Phishing attacks will use powerful text generation, say machine-learning engineers

In a phishing attack, would-be phishing victims have had one big advantage: Criminals have had to do everything by hand. All of the text that is written comes from somewhere. Every detail, from the email lure to every online breadcrumb to establish legitimacy takes time to create. If you have the presence of mind to be watching out for them, less sophisticated attacks are easy to see through.

What happens when that isn't true anymore?

OpenAI's GPT demonstrated that incredibly powerful machine learning text generation can also be designed to be very simple for lay programmers to implement. More recently, it's Dall-E has demonstrated creating a realistic fake image as simple as calling a function with a brief natural language description of what you want.

Click here for all the coverage coming out of RSAC.

"Think about something as simple as an image of a grocery bag with a fake logo. If you wanted to get this kind of thing a few years ago, you would have needed to pay someone who knows how to do Photoshop to make the logo and create some fake image. Now this whole process has been boiled down to just one single line of English text," said Prashanth Arun, head of data science for Armorblox. Arun and colleague Ben Murdoch, a machine-learning engineer for Armorblox, will be giving a talk Tuesday on generative attacks at the RSA Conference.

"Imagine you make a fake Candle Company, with an entire range of candles with your little logo and product descriptions that say different things, it gives you a sense that, you know, these guys have been around for a long time," said Arun.

The most basic phishing attacks in the future will come from personas with detailed web presences, Arun and Murdoch will argue. A thousand new lures will be generated with the click of a button. Creating hundreds of fake identities bolstered by five-year-old Twitter accounts will be as easy as sitting back for five years while an ML system does the posting.

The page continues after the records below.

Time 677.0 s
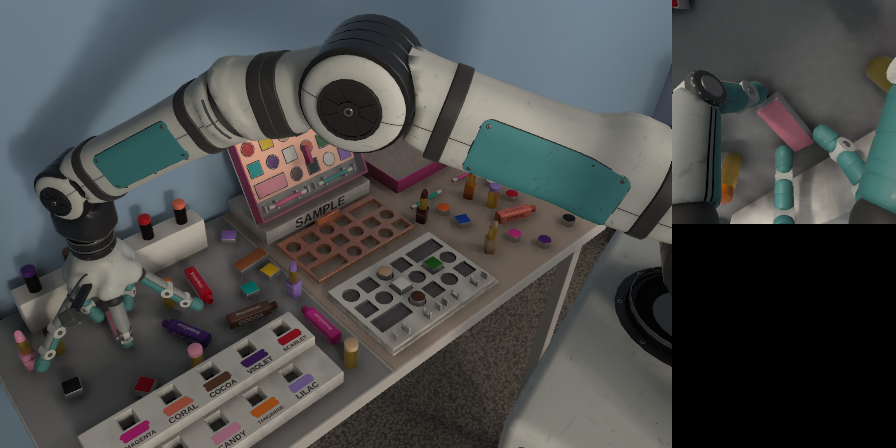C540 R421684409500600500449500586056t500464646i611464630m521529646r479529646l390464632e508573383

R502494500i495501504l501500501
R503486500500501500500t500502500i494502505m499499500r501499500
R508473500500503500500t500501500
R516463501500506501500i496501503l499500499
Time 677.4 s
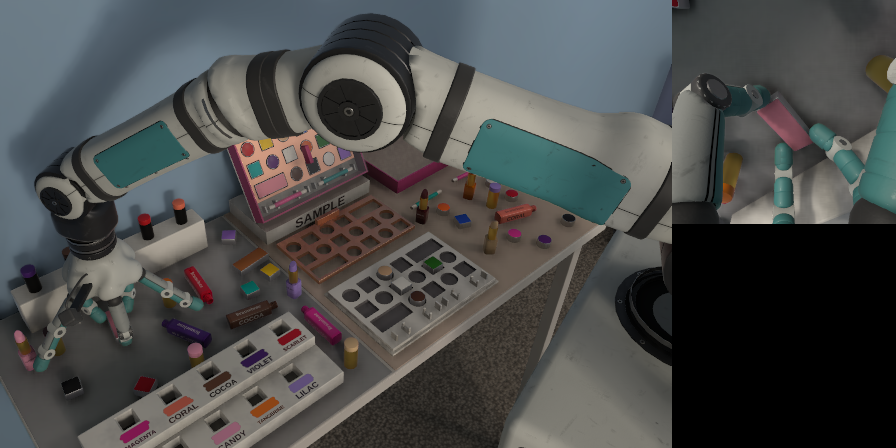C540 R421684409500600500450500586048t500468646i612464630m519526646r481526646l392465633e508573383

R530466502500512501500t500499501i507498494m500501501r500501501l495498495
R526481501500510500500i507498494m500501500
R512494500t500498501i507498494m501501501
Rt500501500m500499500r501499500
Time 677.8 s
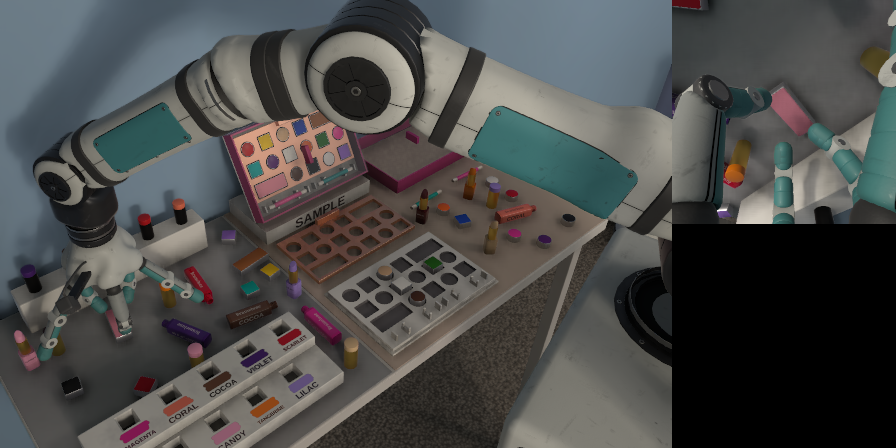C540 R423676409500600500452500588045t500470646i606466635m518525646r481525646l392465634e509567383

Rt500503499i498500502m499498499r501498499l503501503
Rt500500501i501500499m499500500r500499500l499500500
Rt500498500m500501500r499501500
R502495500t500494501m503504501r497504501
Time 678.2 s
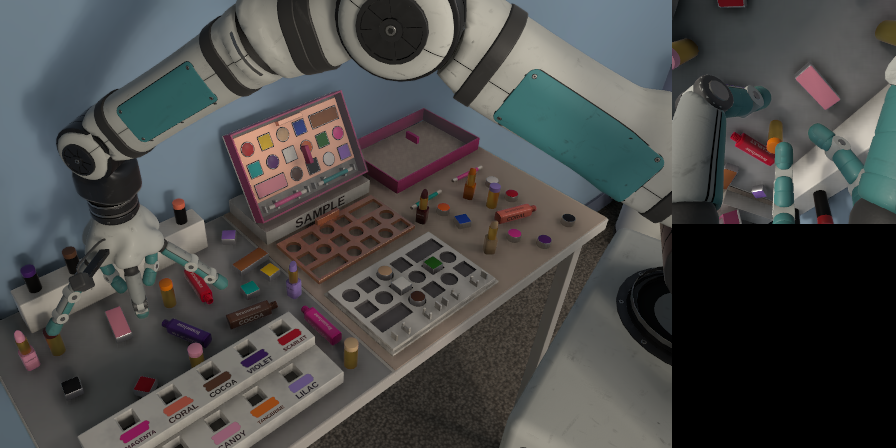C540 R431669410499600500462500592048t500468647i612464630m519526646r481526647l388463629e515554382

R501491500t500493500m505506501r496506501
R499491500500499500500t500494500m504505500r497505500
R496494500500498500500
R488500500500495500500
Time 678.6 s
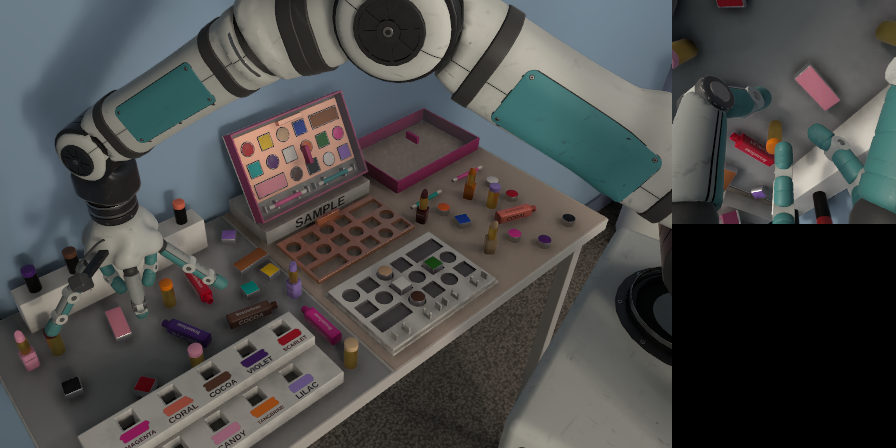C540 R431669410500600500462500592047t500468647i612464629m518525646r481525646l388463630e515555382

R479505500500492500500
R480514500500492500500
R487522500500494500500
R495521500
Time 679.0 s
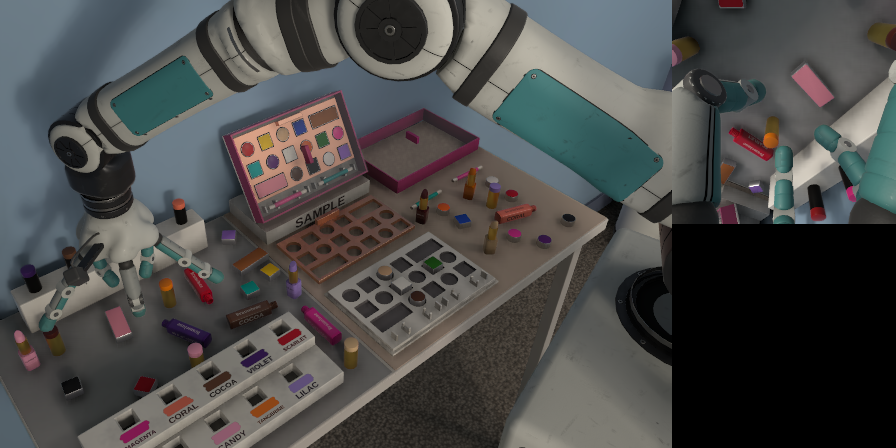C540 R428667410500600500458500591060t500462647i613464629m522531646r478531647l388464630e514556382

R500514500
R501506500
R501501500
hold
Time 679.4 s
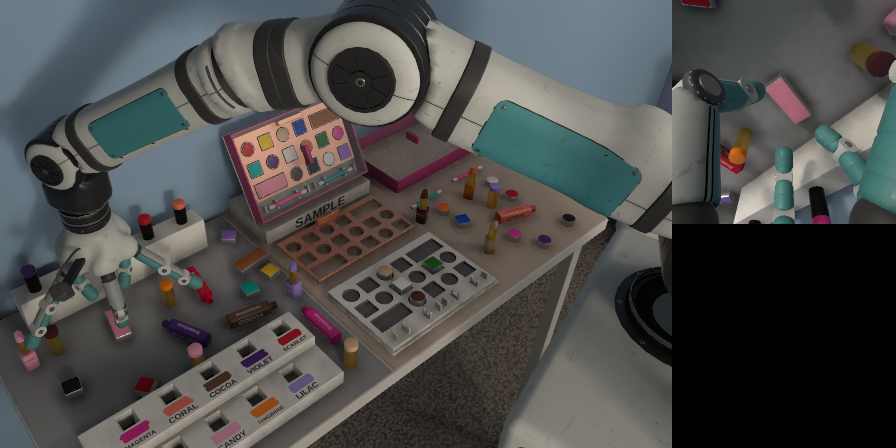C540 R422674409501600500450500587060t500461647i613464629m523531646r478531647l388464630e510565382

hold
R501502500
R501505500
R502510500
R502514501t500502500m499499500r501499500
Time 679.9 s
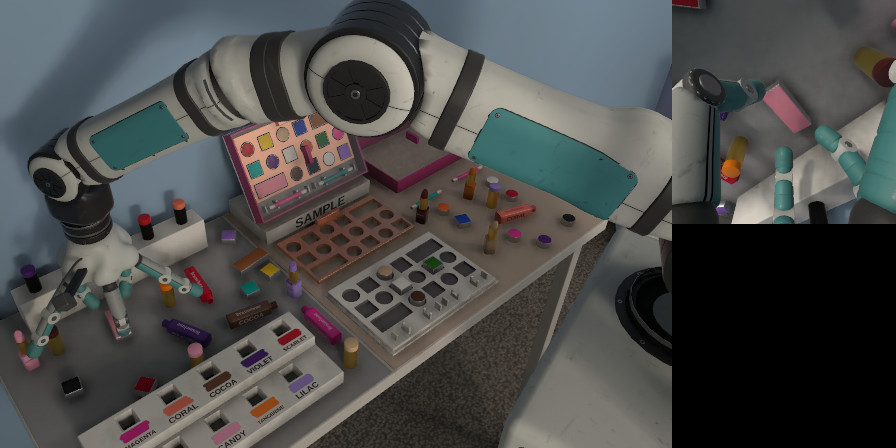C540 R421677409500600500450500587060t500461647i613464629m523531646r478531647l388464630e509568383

Machine-learning text generation gets smarter

The idea that generative machine learning creates security problems is not new. Researchers at Black Hat last year, for example, concluded that current iterations of GPT were getting to the point where they could pass for the level of internet discourse used in fake news. But the field is fast-moving. Pairing image generation with text generation was a relatively new wrinkle when the Black Hat research was being conducted. And text generation has gotten smarter.

One of the problems with GPT is that it was much better equipped for sprints than marathons. It was good at short blurbs of text, but the text had a tendency to wobble off track as it became paragraphs or pages long. But, said Arun, there has been substantial work in extending what machine learning researchers refer to as the context window, the amount of previous text that the machine considers before choosing its next words. The more previous text it considers, the less small swerves in the train of thought multiply into outright derailings. A new technique known as retrieval augmented generation has a context window of entire databases of text.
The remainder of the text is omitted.